Hey Blog! Sorry I haven’t uploaded anything recently, but that’s because I’ve been on holiday to ORKNEY!

The Orkney Islands are a group of islands off the north coast of Scottish mainland. The largest is simply known as the “Mainland” *, and there are apparently around 70 – but only 20 are inhabited! They have a UNESCO world heritage site, internationally important seabird colonies, some of the best wreck diving grounds in the UK, and lots more! As with our France trip, we didn’t want to fly there, so getting there we had several Experiences during the trip – but the Sleeper was definitely the best bit; it’s really cool to get on in London, go to sleep around Milton Keynes, wake up in Edinburgh because the train is being disconnected and reconnected, and then wake up again to get off in Inverness! The final train of the outward voyage was from Inverness to Thurso, just a few miles west of John-o-Groats and next to the ferry port. The ferry (this one named Hamnavoe, the old name for Stromness) was brilliant, we saw lots of seabirds (they look quite small when you see them from the deck of a massive ferry, as we subsequently found) and were hoping to see some seals, but didn’t at that point (we saw some later though!). The highlight of the ferry was sailing past the Old Man of Hoy, a famous and tall sea stack off the coast off the island of Hoy**.  The captain brought us close in and we could see it really clearly

On Orkney, we found it was exactly what I had expected, just a little larger! Compared with the UK mainland, it is quite small, but when you’re on the island, the distances are much bigger than would be thought from the things saying “quaint, small islands, steeped in history with loads of sealife”! If you don’t go in the tourist season, it’s a sleepy little place out of the towns – Kirkwall, we found, was full of tourists of the cruise ships that dock there – but once you go outside, it all goes quiet. We thought Stromness was very nice, it’s not overcrowded but is a very interesting town. The campsite was good and the museum is lovely and big for the size of the town! We also stayed at the Birsay hostel (though it is now group bookings only) and the pods at Kirkwall campsite. The “pods” are much better than the ones we stayed in in Cornwall last year, they are a lot roomier!

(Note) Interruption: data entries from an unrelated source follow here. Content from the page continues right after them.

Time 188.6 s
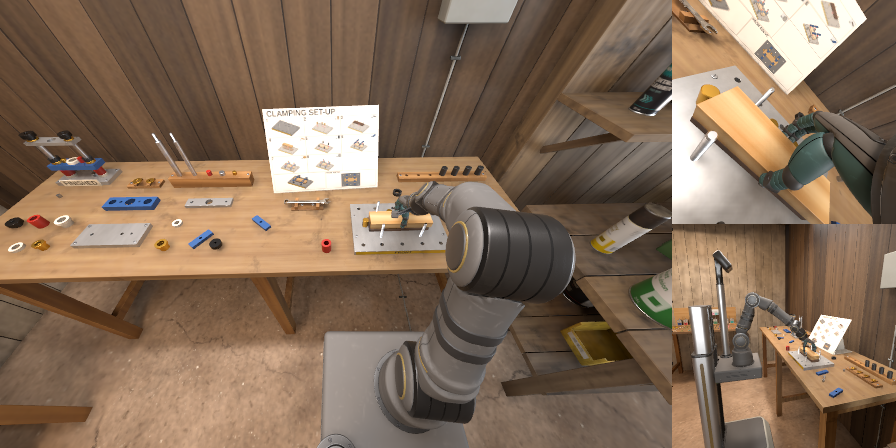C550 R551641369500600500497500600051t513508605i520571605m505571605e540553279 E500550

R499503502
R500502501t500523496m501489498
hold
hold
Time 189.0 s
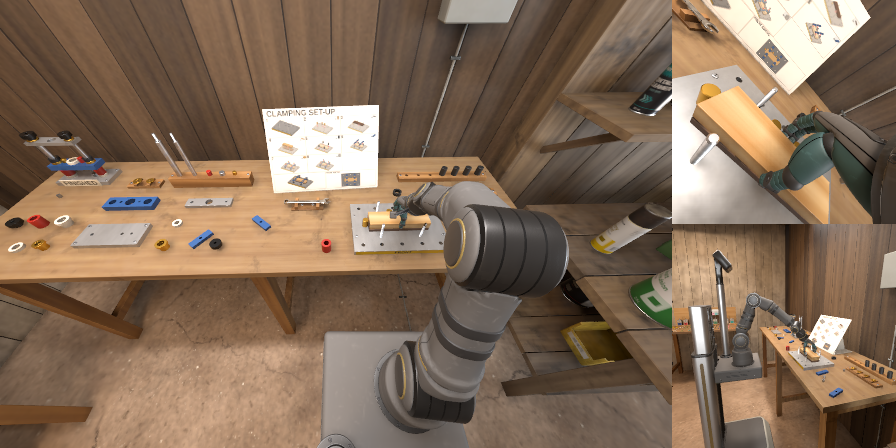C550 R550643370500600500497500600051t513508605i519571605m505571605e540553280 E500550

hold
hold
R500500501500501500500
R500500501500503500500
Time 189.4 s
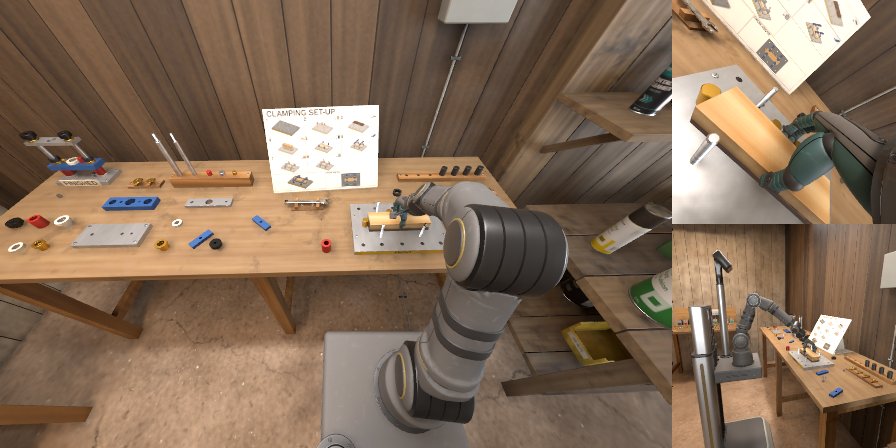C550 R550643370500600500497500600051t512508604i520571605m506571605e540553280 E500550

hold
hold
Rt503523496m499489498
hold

We came to Orkney to see really two things, the archaeology, and the wildlife. The archaeology I will detail in a later post(s), as there is more of it than the wildlife. However, some of the wildlife is of immense quality – more on that later, so I will start with a species special to Scotland, the Great Yellow Bumblebee. It is not endemic to Scotland, but within Britain, the species only lives on the north coast of the mainland and in the Scottish islands. While crossing back over the Churchill barriers, we stopped to have a walk along an old quay, and in the dunes behind saw this fuzzy flying yellow ball. I’m pretty good with bumblebee ID, and identified it as the great yellow, one of the list we had wanted to see!

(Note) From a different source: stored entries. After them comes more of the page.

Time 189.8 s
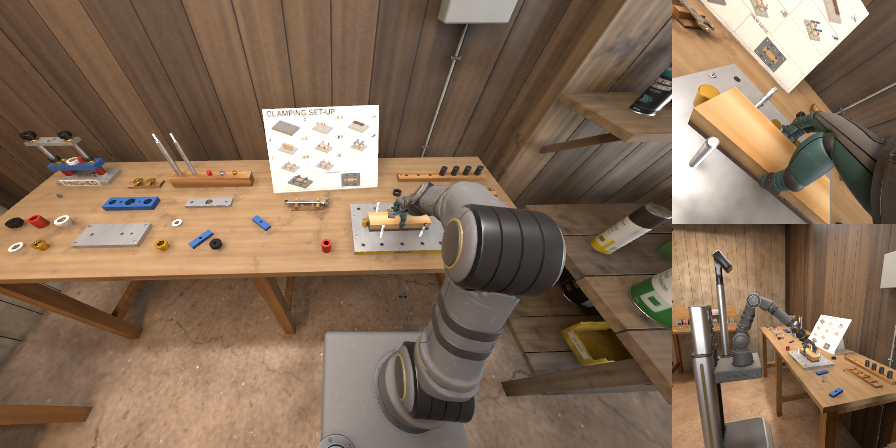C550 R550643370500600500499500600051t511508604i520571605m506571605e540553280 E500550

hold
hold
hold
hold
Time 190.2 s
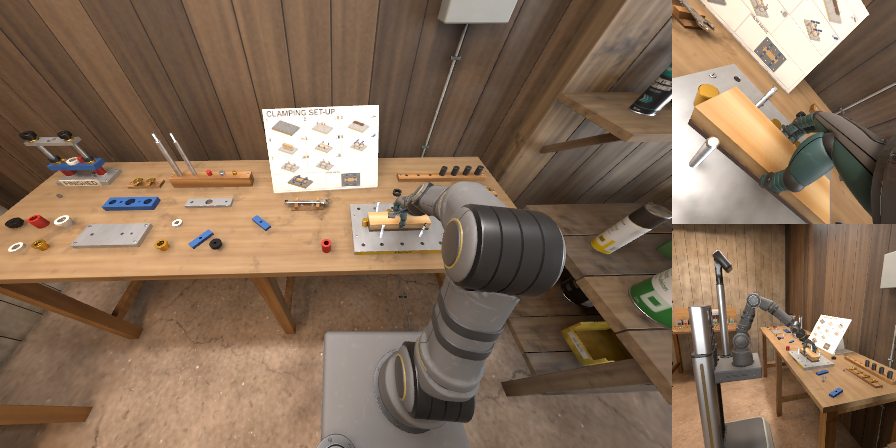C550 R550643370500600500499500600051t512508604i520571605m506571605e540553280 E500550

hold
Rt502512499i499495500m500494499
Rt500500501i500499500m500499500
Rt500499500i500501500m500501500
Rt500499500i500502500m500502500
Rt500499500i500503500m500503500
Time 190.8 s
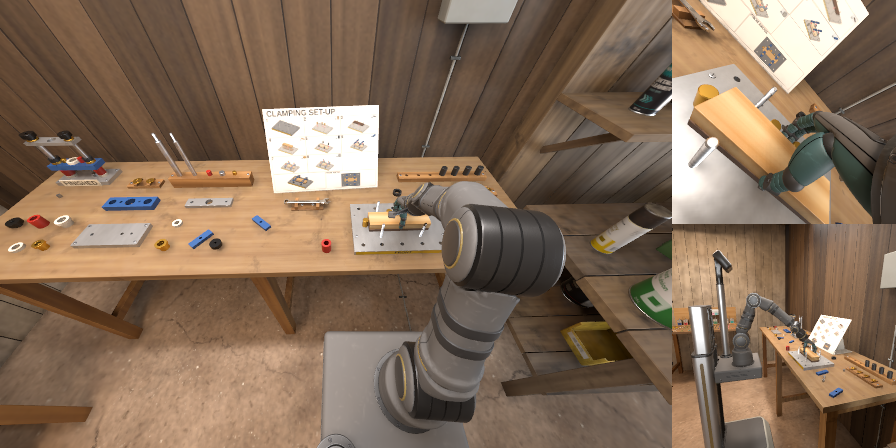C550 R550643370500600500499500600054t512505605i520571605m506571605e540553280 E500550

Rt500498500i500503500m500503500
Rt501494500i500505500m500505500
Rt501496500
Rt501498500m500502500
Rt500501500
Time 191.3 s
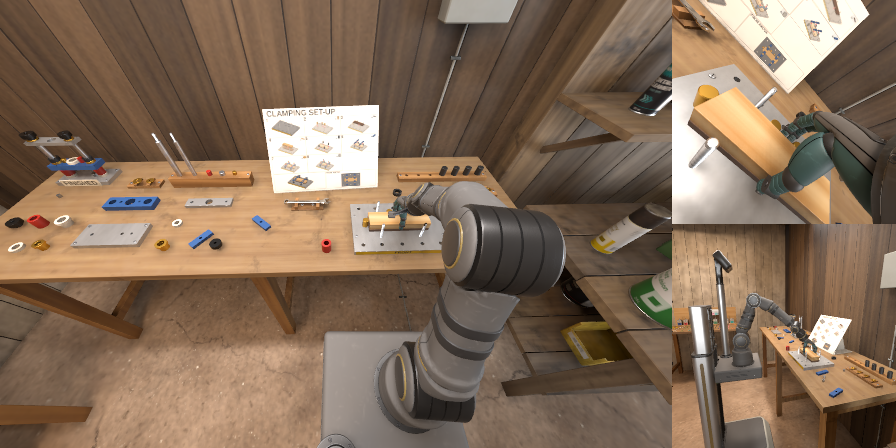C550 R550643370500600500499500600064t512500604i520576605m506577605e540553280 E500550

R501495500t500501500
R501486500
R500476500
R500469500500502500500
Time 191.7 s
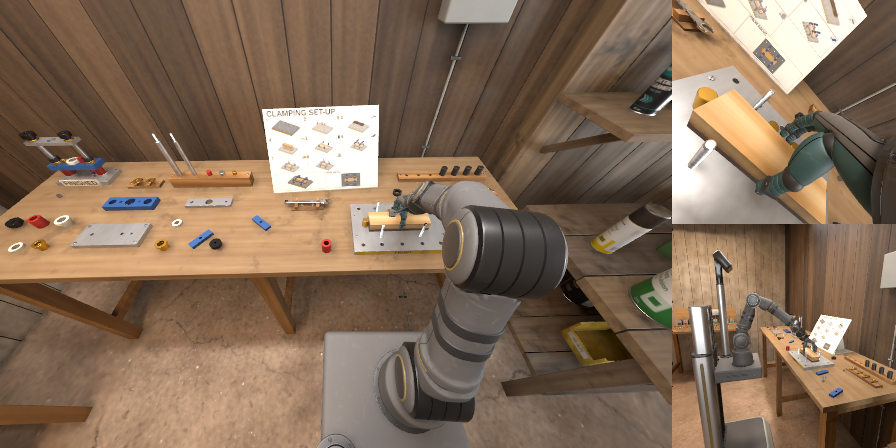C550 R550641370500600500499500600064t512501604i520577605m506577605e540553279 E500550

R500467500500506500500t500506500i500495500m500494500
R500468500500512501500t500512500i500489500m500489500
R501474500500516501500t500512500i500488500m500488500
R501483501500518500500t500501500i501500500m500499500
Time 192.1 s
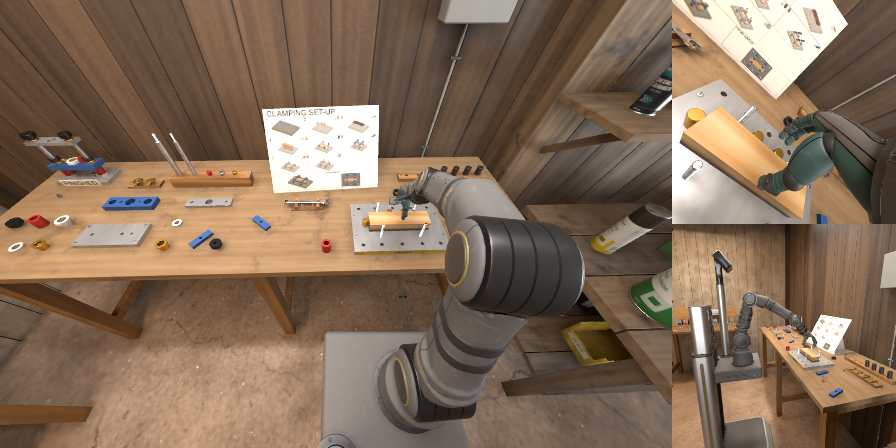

One of the other things on that list was the puffins – everyone’s favourite seabird, right? Well, we saw them, one time when we went up to Yesnaby; and also at the brough of Birsay, an islet only accessible by a low-tide walkway. There weren’t very many of them, but they were there! Another tick. We saw even more seabirds on Marwick Head, on the cliffs of which there are gannets, Razorbills, Guillemots, Manx Shearwaters, bonxies (Skuas), gulls, and many more! No one can truly appreciate seabirds, I think, if they haven’t stood on top of the cliffs, watching thousands of them coming and going. It reminds you what we have to lose if these species disappear. I was so glad that there, at least, the birds seem to be very happy!

Another reason for going to Yesnaby is it’s a main site where the endemic Primula scotica, the Scottish primrose, is known to flower. Unfortunately we didn’t find that one, but still.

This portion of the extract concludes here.